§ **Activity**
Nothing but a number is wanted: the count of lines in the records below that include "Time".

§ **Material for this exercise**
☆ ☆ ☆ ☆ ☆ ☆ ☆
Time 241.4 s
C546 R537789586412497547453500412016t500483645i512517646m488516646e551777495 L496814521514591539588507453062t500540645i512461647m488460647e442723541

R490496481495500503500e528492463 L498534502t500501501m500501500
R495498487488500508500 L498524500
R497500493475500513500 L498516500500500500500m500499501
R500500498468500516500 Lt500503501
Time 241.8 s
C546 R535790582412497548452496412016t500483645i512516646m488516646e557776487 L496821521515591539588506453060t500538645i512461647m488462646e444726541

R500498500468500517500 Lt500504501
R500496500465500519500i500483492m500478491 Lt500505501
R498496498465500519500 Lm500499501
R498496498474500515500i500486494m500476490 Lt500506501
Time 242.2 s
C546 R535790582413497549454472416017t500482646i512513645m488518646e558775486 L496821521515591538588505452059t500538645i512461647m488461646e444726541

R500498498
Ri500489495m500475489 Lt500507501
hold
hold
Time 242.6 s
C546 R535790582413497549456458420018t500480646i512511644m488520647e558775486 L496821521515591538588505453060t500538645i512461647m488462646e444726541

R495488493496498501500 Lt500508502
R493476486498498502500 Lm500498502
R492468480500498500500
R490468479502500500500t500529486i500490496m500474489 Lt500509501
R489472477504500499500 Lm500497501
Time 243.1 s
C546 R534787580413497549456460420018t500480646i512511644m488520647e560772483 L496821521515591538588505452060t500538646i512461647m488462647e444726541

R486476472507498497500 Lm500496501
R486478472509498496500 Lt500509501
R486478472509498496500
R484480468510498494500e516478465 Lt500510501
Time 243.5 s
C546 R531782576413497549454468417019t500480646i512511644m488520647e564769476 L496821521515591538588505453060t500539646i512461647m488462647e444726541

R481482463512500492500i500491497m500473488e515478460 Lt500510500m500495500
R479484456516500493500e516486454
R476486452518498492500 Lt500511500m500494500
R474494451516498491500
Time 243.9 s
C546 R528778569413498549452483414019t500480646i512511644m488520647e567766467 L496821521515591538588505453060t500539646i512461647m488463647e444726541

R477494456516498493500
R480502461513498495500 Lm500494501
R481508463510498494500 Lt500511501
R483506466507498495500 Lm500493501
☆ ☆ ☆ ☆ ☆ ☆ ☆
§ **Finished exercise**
7